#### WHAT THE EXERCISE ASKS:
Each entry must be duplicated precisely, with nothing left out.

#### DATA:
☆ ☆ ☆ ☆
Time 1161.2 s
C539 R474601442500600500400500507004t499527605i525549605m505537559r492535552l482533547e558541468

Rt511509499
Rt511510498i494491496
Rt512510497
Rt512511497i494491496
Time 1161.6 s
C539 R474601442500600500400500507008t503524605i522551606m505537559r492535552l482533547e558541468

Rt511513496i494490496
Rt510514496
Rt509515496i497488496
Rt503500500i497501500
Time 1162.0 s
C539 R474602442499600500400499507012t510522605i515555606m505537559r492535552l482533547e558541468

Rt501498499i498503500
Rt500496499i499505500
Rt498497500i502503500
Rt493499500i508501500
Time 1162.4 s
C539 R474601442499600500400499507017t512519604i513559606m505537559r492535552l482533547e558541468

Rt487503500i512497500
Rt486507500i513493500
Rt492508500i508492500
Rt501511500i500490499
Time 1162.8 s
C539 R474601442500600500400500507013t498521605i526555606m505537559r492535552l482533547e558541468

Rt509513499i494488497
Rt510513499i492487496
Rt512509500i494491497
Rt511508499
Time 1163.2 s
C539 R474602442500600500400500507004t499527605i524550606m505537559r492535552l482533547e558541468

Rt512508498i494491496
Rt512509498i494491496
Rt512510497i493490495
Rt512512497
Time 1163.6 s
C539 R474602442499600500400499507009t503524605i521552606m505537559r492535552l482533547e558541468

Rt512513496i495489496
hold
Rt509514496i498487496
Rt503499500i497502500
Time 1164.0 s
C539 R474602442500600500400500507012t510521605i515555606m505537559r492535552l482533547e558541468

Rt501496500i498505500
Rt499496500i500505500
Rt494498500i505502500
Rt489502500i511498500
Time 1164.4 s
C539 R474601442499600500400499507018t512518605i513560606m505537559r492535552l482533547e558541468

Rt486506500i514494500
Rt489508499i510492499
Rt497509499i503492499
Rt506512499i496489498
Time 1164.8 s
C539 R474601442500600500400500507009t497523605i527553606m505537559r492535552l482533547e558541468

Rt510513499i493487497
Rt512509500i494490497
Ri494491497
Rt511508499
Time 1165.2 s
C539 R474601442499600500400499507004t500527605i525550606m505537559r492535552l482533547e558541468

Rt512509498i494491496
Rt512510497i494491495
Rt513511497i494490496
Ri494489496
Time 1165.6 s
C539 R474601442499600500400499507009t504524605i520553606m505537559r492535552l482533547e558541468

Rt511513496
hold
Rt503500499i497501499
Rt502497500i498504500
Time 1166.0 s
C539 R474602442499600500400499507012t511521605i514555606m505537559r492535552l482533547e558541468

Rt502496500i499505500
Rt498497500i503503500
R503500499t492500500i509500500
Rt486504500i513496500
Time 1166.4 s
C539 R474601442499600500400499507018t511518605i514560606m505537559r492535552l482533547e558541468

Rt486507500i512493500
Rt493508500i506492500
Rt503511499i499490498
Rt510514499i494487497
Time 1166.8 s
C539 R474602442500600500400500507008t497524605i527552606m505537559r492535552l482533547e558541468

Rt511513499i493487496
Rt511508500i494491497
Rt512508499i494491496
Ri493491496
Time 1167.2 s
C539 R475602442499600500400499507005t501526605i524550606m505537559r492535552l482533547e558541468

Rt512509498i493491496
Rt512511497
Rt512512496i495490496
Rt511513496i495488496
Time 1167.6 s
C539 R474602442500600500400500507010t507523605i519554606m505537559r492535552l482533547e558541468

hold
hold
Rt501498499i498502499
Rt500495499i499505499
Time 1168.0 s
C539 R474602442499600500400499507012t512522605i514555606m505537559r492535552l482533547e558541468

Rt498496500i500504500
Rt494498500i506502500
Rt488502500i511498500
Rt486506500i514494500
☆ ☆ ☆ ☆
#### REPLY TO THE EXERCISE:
Time 1161.2 s
C539 R474601442500600500400500507004t499527605i525549605m505537559r492535552l482533547e558541468

Rt511509499
Rt511510498i494491496
Rt512510497
Rt512511497i494491496
Time 1161.6 s
C539 R474601442500600500400500507008t503524605i522551606m505537559r492535552l482533547e558541468

Rt511513496i494490496
Rt510514496
Rt509515496i497488496
Rt503500500i497501500
Time 1162.0 s
C539 R474602442499600500400499507012t510522605i515555606m505537559r492535552l482533547e558541468

Rt501498499i498503500
Rt500496499i499505500
Rt498497500i502503500
Rt493499500i508501500
Time 1162.4 s
C539 R474601442499600500400499507017t512519604i513559606m505537559r492535552l482533547e558541468

Rt487503500i512497500
Rt486507500i513493500
Rt492508500i508492500
Rt501511500i500490499
Time 1162.8 s
C539 R474601442500600500400500507013t498521605i526555606m505537559r492535552l482533547e558541468

Rt509513499i494488497
Rt510513499i492487496
Rt512509500i494491497
Rt511508499
Time 1163.2 s
C539 R474602442500600500400500507004t499527605i524550606m505537559r492535552l482533547e558541468

Rt512508498i494491496
Rt512509498i494491496
Rt512510497i493490495
Rt512512497
Time 1163.6 s
C539 R474602442499600500400499507009t503524605i521552606m505537559r492535552l482533547e558541468

Rt512513496i495489496
hold
Rt509514496i498487496
Rt503499500i497502500
Time 1164.0 s
C539 R474602442500600500400500507012t510521605i515555606m505537559r492535552l482533547e558541468

Rt501496500i498505500
Rt499496500i500505500
Rt494498500i505502500
Rt489502500i511498500
Time 1164.4 s
C539 R474601442499600500400499507018t512518605i513560606m505537559r492535552l482533547e558541468

Rt486506500i514494500
Rt489508499i510492499
Rt497509499i503492499
Rt506512499i496489498
Time 1164.8 s
C539 R474601442500600500400500507009t497523605i527553606m505537559r492535552l482533547e558541468

Rt510513499i493487497
Rt512509500i494490497
Ri494491497
Rt511508499
Time 1165.2 s
C539 R474601442499600500400499507004t500527605i525550606m505537559r492535552l482533547e558541468

Rt512509498i494491496
Rt512510497i494491495
Rt513511497i494490496
Ri494489496
Time 1165.6 s
C539 R474601442499600500400499507009t504524605i520553606m505537559r492535552l482533547e558541468

Rt511513496
hold
Rt503500499i497501499
Rt502497500i498504500
Time 1166.0 s
C539 R474602442499600500400499507012t511521605i514555606m505537559r492535552l482533547e558541468

Rt502496500i499505500
Rt498497500i503503500
R503500499t492500500i509500500
Rt486504500i513496500
Time 1166.4 s
C539 R474601442499600500400499507018t511518605i514560606m505537559r492535552l482533547e558541468

Rt486507500i512493500
Rt493508500i506492500
Rt503511499i499490498
Rt510514499i494487497
Time 1166.8 s
C539 R474602442500600500400500507008t497524605i527552606m505537559r492535552l482533547e558541468

Rt511513499i493487496
Rt511508500i494491497
Rt512508499i494491496
Ri493491496
Time 1167.2 s
C539 R475602442499600500400499507005t501526605i524550606m505537559r492535552l482533547e558541468

Rt512509498i493491496
Rt512511497
Rt512512496i495490496
Rt511513496i495488496
Time 1167.6 s
C539 R474602442500600500400500507010t507523605i519554606m505537559r492535552l482533547e558541468

hold
hold
Rt501498499i498502499
Rt500495499i499505499
Time 1168.0 s
C539 R474602442499600500400499507012t512522605i514555606m505537559r492535552l482533547e558541468

Rt498496500i500504500
Rt494498500i506502500
Rt488502500i511498500
Rt486506500i514494500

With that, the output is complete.